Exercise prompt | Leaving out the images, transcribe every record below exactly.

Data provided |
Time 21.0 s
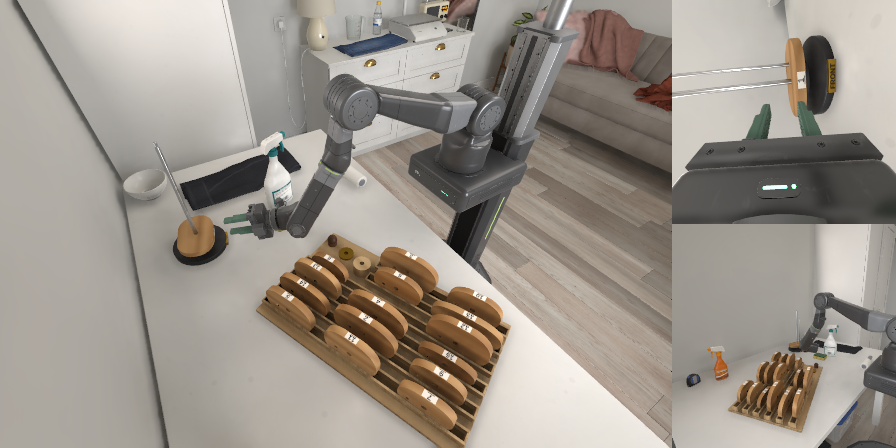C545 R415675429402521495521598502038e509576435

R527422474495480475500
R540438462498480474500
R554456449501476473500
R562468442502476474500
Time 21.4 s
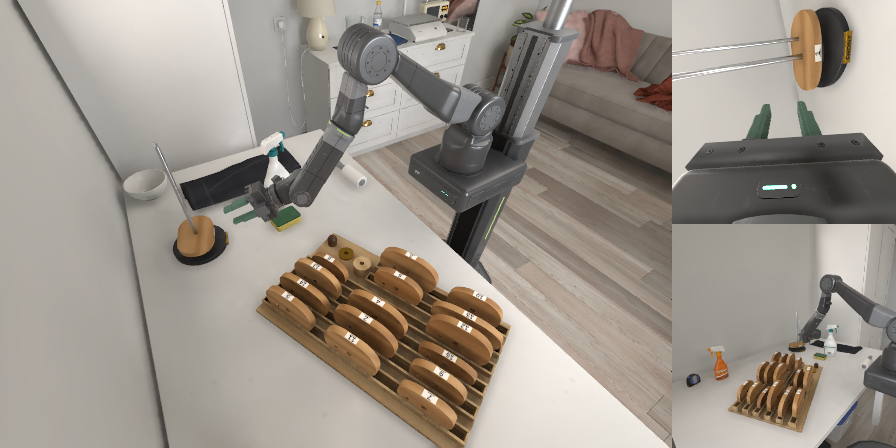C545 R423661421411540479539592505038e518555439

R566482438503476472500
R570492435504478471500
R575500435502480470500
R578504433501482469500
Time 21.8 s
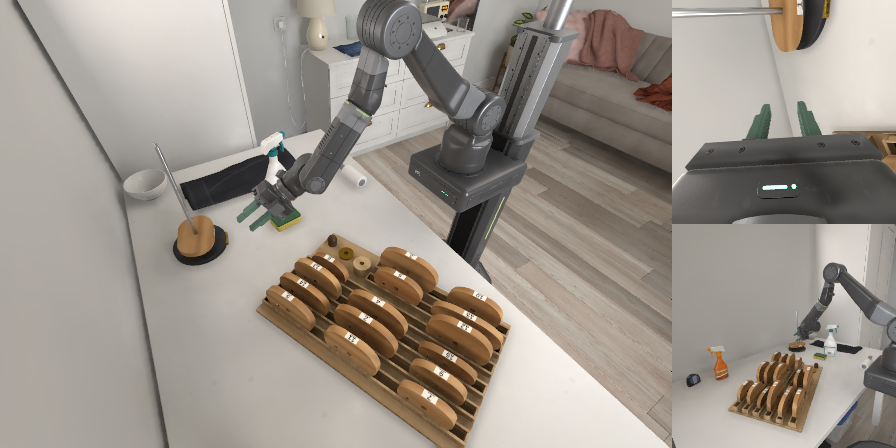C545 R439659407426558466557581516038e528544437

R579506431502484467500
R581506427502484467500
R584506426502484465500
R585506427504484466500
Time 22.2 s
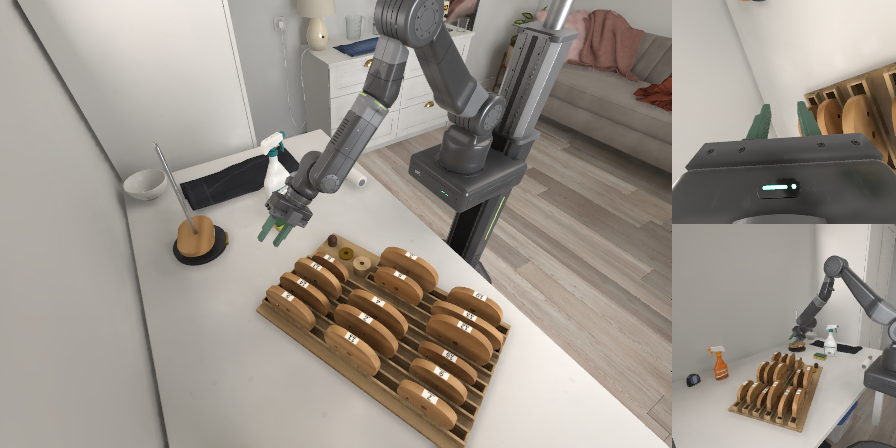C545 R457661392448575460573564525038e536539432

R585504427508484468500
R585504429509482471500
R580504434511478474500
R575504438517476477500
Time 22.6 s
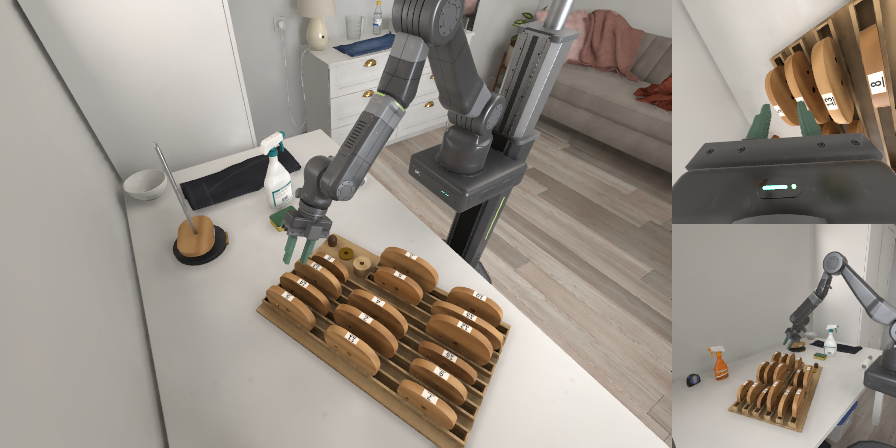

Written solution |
Time 21.0 s
C545 R415675429402521495521598502038e509576435

R527422474495480475500
R540438462498480474500
R554456449501476473500
R562468442502476474500
Time 21.4 s
C545 R423661421411540479539592505038e518555439

R566482438503476472500
R570492435504478471500
R575500435502480470500
R578504433501482469500
Time 21.8 s
C545 R439659407426558466557581516038e528544437

R579506431502484467500
R581506427502484467500
R584506426502484465500
R585506427504484466500
Time 22.2 s
C545 R457661392448575460573564525038e536539432

R585504427508484468500
R585504429509482471500
R580504434511478474500
R575504438517476477500
Time 22.6 s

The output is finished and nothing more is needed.